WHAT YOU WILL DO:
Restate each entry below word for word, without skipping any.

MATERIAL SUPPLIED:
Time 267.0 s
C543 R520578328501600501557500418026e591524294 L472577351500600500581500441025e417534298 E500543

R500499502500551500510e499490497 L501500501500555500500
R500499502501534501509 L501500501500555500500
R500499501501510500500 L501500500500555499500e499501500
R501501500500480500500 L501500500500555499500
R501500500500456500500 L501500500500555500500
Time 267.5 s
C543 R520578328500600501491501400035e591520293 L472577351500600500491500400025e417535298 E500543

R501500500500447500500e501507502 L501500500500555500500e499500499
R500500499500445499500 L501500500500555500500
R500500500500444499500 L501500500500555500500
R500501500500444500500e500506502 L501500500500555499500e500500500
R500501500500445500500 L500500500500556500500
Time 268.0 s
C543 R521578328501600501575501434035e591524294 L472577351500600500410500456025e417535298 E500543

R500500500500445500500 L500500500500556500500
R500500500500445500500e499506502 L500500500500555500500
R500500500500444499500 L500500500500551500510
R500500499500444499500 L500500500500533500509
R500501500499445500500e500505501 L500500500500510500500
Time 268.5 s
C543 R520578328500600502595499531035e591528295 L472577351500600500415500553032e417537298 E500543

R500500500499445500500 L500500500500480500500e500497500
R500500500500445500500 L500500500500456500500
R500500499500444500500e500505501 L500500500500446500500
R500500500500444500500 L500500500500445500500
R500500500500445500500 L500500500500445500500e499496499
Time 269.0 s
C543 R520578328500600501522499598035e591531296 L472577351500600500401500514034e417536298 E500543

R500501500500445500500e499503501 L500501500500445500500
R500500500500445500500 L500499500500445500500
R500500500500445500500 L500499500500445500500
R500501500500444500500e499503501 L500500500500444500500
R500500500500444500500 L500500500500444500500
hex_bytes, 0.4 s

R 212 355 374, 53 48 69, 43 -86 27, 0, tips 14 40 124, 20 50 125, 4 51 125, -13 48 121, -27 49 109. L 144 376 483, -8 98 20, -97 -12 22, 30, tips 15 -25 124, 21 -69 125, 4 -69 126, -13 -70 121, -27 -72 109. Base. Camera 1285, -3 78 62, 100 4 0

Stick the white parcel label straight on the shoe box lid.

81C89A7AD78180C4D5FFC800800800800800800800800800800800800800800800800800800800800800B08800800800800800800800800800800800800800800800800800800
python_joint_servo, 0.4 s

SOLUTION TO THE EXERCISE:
Time 267.0 s
C543 R520578328501600501557500418026e591524294 L472577351500600500581500441025e417534298 E500543

R500499502500551500510e499490497 L501500501500555500500
R500499502501534501509 L501500501500555500500
R500499501501510500500 L501500500500555499500e499501500
R501501500500480500500 L501500500500555499500
R501500500500456500500 L501500500500555500500
Time 267.5 s
C543 R520578328500600501491501400035e591520293 L472577351500600500491500400025e417535298 E500543

R501500500500447500500e501507502 L501500500500555500500e499500499
R500500499500445499500 L501500500500555500500
R500500500500444499500 L501500500500555500500
R500501500500444500500e500506502 L501500500500555499500e500500500
R500501500500445500500 L500500500500556500500
Time 268.0 s
C543 R521578328501600501575501434035e591524294 L472577351500600500410500456025e417535298 E500543

R500500500500445500500 L500500500500556500500
R500500500500445500500e499506502 L500500500500555500500
R500500500500444499500 L500500500500551500510
R500500499500444499500 L500500500500533500509
R500501500499445500500e500505501 L500500500500510500500
Time 268.5 s
C543 R520578328500600502595499531035e591528295 L472577351500600500415500553032e417537298 E500543

R500500500499445500500 L500500500500480500500e500497500
R500500500500445500500 L500500500500456500500
R500500499500444500500e500505501 L500500500500446500500
R500500500500444500500 L500500500500445500500
R500500500500445500500 L500500500500445500500e499496499
Time 269.0 s
C543 R520578328500600501522499598035e591531296 L472577351500600500401500514034e417536298 E500543

R500501500500445500500e499503501 L500501500500445500500
R500500500500445500500 L500499500500445500500
R500500500500445500500 L500499500500445500500
R500501500500444500500e499503501 L500500500500444500500
R500500500500444500500 L500500500500444500500
hex_bytes, 0.4 s

R 212 355 374, 53 48 69, 43 -86 27, 0, tips 14 40 124, 20 50 125, 4 51 125, -13 48 121, -27 49 109. L 144 376 483, -8 98 20, -97 -12 22, 30, tips 15 -25 124, 21 -69 125, 4 -69 126, -13 -70 121, -27 -72 109. Base. Camera 1285, -3 78 62, 100 4 0

Stick the white parcel label straight on the shoe box lid.

81C89A7AD78180C4D5FFC800800800800800800800800800800800800800800800800800800800800800B08800800800800800800800800800800800800800800800800800800
python_joint_servo, 0.4 s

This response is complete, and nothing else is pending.